Description
IMPORTANT: After ordering please check your JUNK MAIL for the email with the download link.
“Summertime” a little bit different from our other more traditional blues piano but this timeless classic by George Gershwin deserves a place in everyone’s repertoire, plus this recording has a real blues influence. Also I especially wanted to add something for the vocalist, and this sounds equally good with a male or female vocal.
The recording below is actually a 2 pianos duet by Norah Jones and the late great Marian McPartland. We transcribed this to a solo piano piece with all the great blues voicings you can hear from the right hand and the equally bluesy left hand accompaniment. The sheet music comes complete with Norah’s lyrics, they’re a little different from the original but if you prefer the original lyrics you can easily find them on Google.
New! Norah & Marian play this in the key of B flat minor. If you find this a difficult key to play in, here’s the good news. I’m now including a 2nd transcription transposed to A minor which is much easier to play. You will get both transcriptions when you order.
“Summertime” is an aria composed by George Gershwin for the 1935 opera Porgy and Bess. The lyrics are by DuBose Heyward, the author of the novel Porgy on which the opera was based, although the song is also co-credited to Ira Gershwin by ASCAP.
The song soon became a popular and much recorded jazz standard, described as “without doubt … one of the finest songs the composer ever wrote … Gershwin’s highly evocative writing brilliantly mixes elements of jazz and the song styles of blacks in the southeast United States from the early twentieth century”. Composer and lyricist Stephen Sondheim has characterized Heyward’s lyrics for “Summertime” and “My Man’s Gone Now” as “the best lyrics in the musical theater”. The song is recognized as one of the most covered songs in the history of recorded music, with more than 33,000 covers by groups and solo performers.

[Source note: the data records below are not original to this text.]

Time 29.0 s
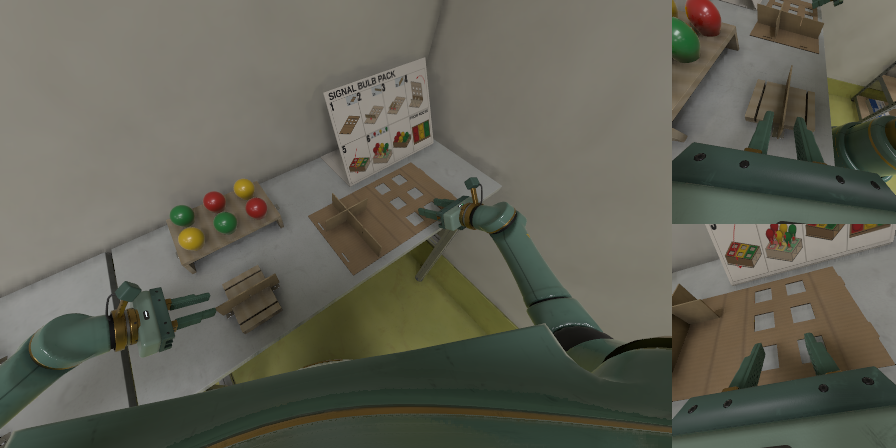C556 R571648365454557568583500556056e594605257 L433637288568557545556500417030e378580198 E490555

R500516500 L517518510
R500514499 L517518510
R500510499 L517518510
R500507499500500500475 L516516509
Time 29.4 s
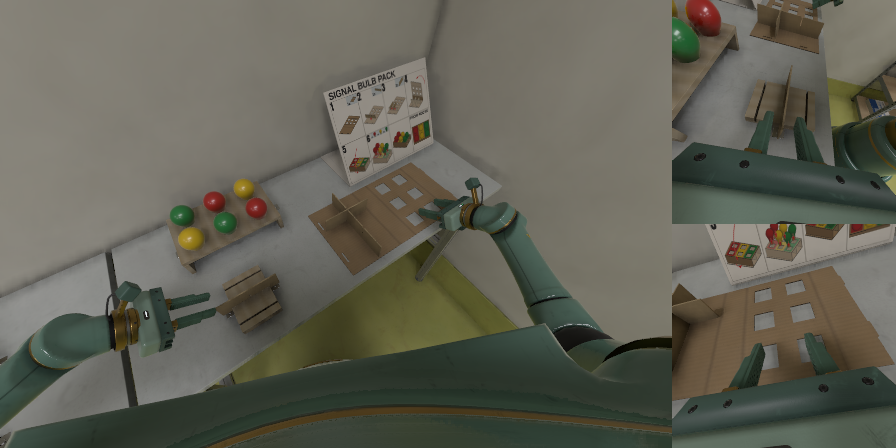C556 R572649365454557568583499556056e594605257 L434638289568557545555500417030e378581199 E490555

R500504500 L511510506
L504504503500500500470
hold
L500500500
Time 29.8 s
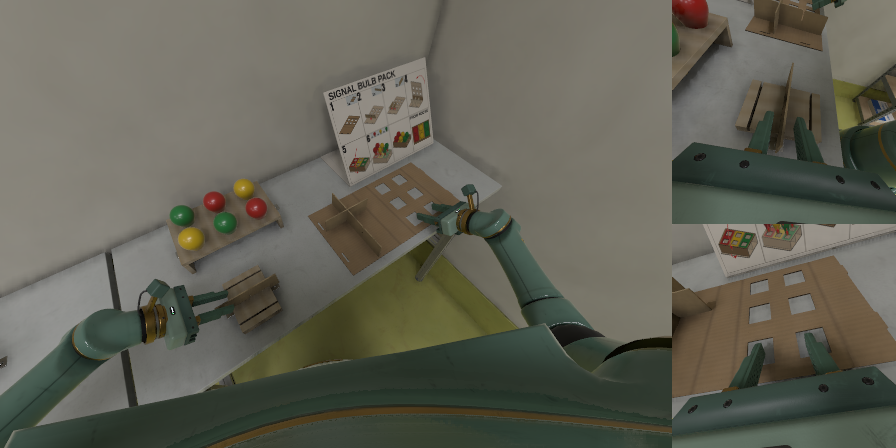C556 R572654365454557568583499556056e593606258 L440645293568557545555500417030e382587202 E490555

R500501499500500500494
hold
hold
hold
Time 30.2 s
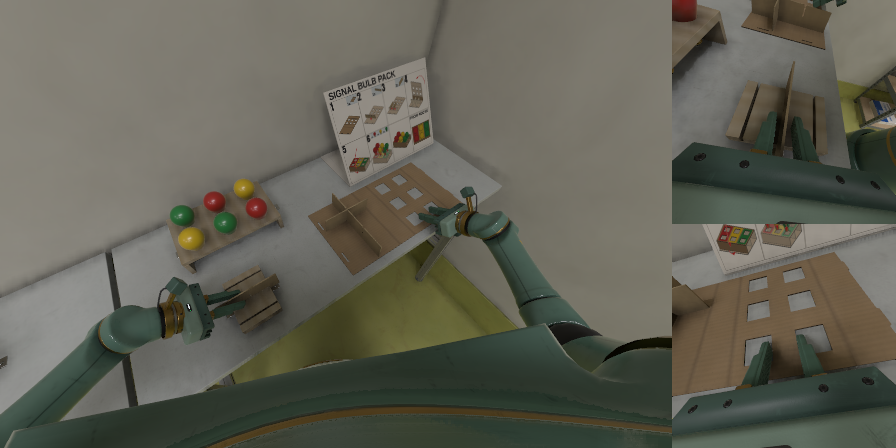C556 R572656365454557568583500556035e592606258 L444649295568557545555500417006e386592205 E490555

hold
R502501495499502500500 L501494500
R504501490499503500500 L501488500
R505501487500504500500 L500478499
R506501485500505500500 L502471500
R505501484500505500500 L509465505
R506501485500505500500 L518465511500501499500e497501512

Geetali Norah Jones Shankar (born March 30, 1979), widely known as Norah Jones, is an American singer-songwriter, musician and actress. She is a daughter of an American, Sue Jones, and Indian sitar virtuoso Ravi Shankar. She is Anoushka Shankar’s half-sister.
In 2002, Norah Jones launched her solo music career with the release of Come Away with Me, a commercially successful and critically acclaimed album that was a fusion of country music and pop, with elements of jazz. It was certified diamond, selling over 26 million copies. The record earned Jones five Grammy Awards, including the Album of the Year, Record of the Year, and Best New Artist. Her subsequent studio albums Feels Like Home, released in 2004; Not Too Late, released in 2007, the same year she made her film debut in My Blueberry Nights; and 2009’s The Fall all gained Platinum status, selling over a million copies each. They were also generally well received by critics. Jones’ fifth studio album, Little Broken Hearts, was released on April 27, 2012.
Jones has won nine Grammy Awards and was 60th on Billboard magazine’s artists of the 2000–2009 decade chart. Throughout her career, Jones has won numerous awards and has sold more than 50 million albums worldwide. Billboard named her the top jazz artist of the 2000–2009 decade.
Margaret Marian McPartland, OBE (née Turner; 20 March 1918 – 20 August 2013), was an English-American jazz pianist, composer and writer. She was the host of Marian McPartland’s Piano Jazz on National Public Radio from 1978 to 2011.
After her marriage to trumpeter Jimmy McPartland in February 1945, she resided in the United States when not travelling throughout the world to perform. In 1969 she founded Halcyon Records, a recording company that produced albums for ten years. In 2000 she was named a National Endowment for the Arts Jazz Master. In 2004 she was given a Grammy Award for lifetime achievement. In 2007 she was inducted into the National Radio Hall of Fame. Although known mostly for jazz, she composed other types of music as well, performing her own symphonic work A Portrait of Rachel Carson with the University of South Carolina Symphony Orchestra in 2007. In 2010 she was named a member of the Order of the British Empire.